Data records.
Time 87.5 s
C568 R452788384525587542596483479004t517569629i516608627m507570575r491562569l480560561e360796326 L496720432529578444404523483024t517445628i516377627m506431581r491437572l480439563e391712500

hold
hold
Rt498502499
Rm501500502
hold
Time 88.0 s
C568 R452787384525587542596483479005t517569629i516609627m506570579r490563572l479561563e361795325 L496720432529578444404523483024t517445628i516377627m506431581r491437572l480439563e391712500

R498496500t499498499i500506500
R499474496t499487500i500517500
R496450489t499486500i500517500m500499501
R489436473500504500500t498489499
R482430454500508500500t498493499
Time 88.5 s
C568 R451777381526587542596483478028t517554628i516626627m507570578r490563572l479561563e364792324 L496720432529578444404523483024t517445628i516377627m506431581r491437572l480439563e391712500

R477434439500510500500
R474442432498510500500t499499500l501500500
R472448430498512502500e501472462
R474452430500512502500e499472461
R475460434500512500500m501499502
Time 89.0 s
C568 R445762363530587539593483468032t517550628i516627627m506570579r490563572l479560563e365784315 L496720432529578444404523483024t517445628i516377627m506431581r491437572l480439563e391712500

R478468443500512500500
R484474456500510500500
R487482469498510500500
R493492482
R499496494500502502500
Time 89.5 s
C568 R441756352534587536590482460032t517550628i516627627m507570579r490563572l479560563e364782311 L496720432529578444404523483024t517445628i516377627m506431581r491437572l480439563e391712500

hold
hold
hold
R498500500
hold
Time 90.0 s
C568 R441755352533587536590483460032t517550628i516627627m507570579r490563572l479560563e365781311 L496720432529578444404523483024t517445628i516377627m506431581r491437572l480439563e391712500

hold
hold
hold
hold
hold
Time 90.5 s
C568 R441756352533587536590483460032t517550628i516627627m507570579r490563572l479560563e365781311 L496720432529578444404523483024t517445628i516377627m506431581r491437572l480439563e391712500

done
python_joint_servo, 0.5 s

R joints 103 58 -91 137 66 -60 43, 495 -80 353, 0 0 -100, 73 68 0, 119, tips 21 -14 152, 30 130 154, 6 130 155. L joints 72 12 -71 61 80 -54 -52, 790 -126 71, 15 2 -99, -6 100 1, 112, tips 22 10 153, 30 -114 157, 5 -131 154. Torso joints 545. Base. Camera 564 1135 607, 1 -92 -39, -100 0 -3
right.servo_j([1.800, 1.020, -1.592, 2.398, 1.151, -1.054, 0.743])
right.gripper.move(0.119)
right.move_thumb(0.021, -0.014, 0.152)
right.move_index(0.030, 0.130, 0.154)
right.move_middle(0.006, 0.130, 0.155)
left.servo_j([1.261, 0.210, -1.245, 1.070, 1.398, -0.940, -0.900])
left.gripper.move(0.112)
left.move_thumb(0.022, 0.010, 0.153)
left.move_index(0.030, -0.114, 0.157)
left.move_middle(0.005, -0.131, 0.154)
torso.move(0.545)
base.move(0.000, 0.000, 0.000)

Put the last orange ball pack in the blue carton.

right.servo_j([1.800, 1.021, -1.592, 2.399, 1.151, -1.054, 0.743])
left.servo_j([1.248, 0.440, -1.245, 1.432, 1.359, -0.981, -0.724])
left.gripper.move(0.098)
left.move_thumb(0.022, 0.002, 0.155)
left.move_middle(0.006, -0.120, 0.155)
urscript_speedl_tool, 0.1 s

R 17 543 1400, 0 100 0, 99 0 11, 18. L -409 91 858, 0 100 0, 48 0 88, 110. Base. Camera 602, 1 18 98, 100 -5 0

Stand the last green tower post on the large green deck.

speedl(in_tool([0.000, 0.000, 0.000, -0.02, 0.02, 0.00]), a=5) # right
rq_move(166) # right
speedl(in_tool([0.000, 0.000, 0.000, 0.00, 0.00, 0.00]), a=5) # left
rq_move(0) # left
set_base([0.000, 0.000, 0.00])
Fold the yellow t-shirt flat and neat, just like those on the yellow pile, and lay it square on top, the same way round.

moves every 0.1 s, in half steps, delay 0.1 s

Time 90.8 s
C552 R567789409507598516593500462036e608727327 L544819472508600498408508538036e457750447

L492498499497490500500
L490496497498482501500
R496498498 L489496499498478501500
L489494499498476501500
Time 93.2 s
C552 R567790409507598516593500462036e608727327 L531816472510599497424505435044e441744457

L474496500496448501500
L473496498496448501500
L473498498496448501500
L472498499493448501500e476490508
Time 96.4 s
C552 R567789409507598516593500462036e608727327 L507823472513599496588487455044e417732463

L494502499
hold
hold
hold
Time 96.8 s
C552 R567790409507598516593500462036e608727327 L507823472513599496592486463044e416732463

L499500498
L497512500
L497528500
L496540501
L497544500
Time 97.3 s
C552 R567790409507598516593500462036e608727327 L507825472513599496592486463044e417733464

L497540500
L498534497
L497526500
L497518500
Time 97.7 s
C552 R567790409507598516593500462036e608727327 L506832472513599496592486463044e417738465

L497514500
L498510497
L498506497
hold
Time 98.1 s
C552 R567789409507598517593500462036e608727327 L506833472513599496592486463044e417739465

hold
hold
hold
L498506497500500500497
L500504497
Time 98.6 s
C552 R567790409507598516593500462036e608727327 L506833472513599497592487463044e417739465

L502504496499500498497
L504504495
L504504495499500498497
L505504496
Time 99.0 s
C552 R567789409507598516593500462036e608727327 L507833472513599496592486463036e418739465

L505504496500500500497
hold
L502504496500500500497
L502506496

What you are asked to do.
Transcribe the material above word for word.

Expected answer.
Time 87.5 s
C568 R452788384525587542596483479004t517569629i516608627m507570575r491562569l480560561e360796326 L496720432529578444404523483024t517445628i516377627m506431581r491437572l480439563e391712500

hold
hold
Rt498502499
Rm501500502
hold
Time 88.0 s
C568 R452787384525587542596483479005t517569629i516609627m506570579r490563572l479561563e361795325 L496720432529578444404523483024t517445628i516377627m506431581r491437572l480439563e391712500

R498496500t499498499i500506500
R499474496t499487500i500517500
R496450489t499486500i500517500m500499501
R489436473500504500500t498489499
R482430454500508500500t498493499
Time 88.5 s
C568 R451777381526587542596483478028t517554628i516626627m507570578r490563572l479561563e364792324 L496720432529578444404523483024t517445628i516377627m506431581r491437572l480439563e391712500

R477434439500510500500
R474442432498510500500t499499500l501500500
R472448430498512502500e501472462
R474452430500512502500e499472461
R475460434500512500500m501499502
Time 89.0 s
C568 R445762363530587539593483468032t517550628i516627627m506570579r490563572l479560563e365784315 L496720432529578444404523483024t517445628i516377627m506431581r491437572l480439563e391712500

R478468443500512500500
R484474456500510500500
R487482469498510500500
R493492482
R499496494500502502500
Time 89.5 s
C568 R441756352534587536590482460032t517550628i516627627m507570579r490563572l479560563e364782311 L496720432529578444404523483024t517445628i516377627m506431581r491437572l480439563e391712500

hold
hold
hold
R498500500
hold
Time 90.0 s
C568 R441755352533587536590483460032t517550628i516627627m507570579r490563572l479560563e365781311 L496720432529578444404523483024t517445628i516377627m506431581r491437572l480439563e391712500

hold
hold
hold
hold
hold
Time 90.5 s
C568 R441756352533587536590483460032t517550628i516627627m507570579r490563572l479560563e365781311 L496720432529578444404523483024t517445628i516377627m506431581r491437572l480439563e391712500

done
python_joint_servo, 0.5 s

R joints 103 58 -91 137 66 -60 43, 495 -80 353, 0 0 -100, 73 68 0, 119, tips 21 -14 152, 30 130 154, 6 130 155. L joints 72 12 -71 61 80 -54 -52, 790 -126 71, 15 2 -99, -6 100 1, 112, tips 22 10 153, 30 -114 157, 5 -131 154. Torso joints 545. Base. Camera 564 1135 607, 1 -92 -39, -100 0 -3
right.servo_j([1.800, 1.020, -1.592, 2.398, 1.151, -1.054, 0.743])
right.gripper.move(0.119)
right.move_thumb(0.021, -0.014, 0.152)
right.move_index(0.030, 0.130, 0.154)
right.move_middle(0.006, 0.130, 0.155)
left.servo_j([1.261, 0.210, -1.245, 1.070, 1.398, -0.940, -0.900])
left.gripper.move(0.112)
left.move_thumb(0.022, 0.010, 0.153)
left.move_index(0.030, -0.114, 0.157)
left.move_middle(0.005, -0.131, 0.154)
torso.move(0.545)
base.move(0.000, 0.000, 0.000)

Put the last orange ball pack in the blue carton.

right.servo_j([1.800, 1.021, -1.592, 2.399, 1.151, -1.054, 0.743])
left.servo_j([1.248, 0.440, -1.245, 1.432, 1.359, -0.981, -0.724])
left.gripper.move(0.098)
left.move_thumb(0.022, 0.002, 0.155)
left.move_middle(0.006, -0.120, 0.155)
urscript_speedl_tool, 0.1 s

R 17 543 1400, 0 100 0, 99 0 11, 18. L -409 91 858, 0 100 0, 48 0 88, 110. Base. Camera 602, 1 18 98, 100 -5 0

Stand the last green tower post on the large green deck.

speedl(in_tool([0.000, 0.000, 0.000, -0.02, 0.02, 0.00]), a=5) # right
rq_move(166) # right
speedl(in_tool([0.000, 0.000, 0.000, 0.00, 0.00, 0.00]), a=5) # left
rq_move(0) # left
set_base([0.000, 0.000, 0.00])
Fold the yellow t-shirt flat and neat, just like those on the yellow pile, and lay it square on top, the same way round.

moves every 0.1 s, in half steps, delay 0.1 s

Time 90.8 s
C552 R567789409507598516593500462036e608727327 L544819472508600498408508538036e457750447

L492498499497490500500
L490496497498482501500
R496498498 L489496499498478501500
L489494499498476501500
Time 93.2 s
C552 R567790409507598516593500462036e608727327 L531816472510599497424505435044e441744457

L474496500496448501500
L473496498496448501500
L473498498496448501500
L472498499493448501500e476490508
Time 96.4 s
C552 R567789409507598516593500462036e608727327 L507823472513599496588487455044e417732463

L494502499
hold
hold
hold
Time 96.8 s
C552 R567790409507598516593500462036e608727327 L507823472513599496592486463044e416732463

L499500498
L497512500
L497528500
L496540501
L497544500
Time 97.3 s
C552 R567790409507598516593500462036e608727327 L507825472513599496592486463044e417733464

L497540500
L498534497
L497526500
L497518500
Time 97.7 s
C552 R567790409507598516593500462036e608727327 L506832472513599496592486463044e417738465

L497514500
L498510497
L498506497
hold
Time 98.1 s
C552 R567789409507598517593500462036e608727327 L506833472513599496592486463044e417739465

hold
hold
hold
L498506497500500500497
L500504497
Time 98.6 s
C552 R567790409507598516593500462036e608727327 L506833472513599497592487463044e417739465

L502504496499500498497
L504504495
L504504495499500498497
L505504496
Time 99.0 s
C552 R567789409507598516593500462036e608727327 L507833472513599496592486463036e418739465

L505504496500500500497
hold
L502504496500500500497
L502506496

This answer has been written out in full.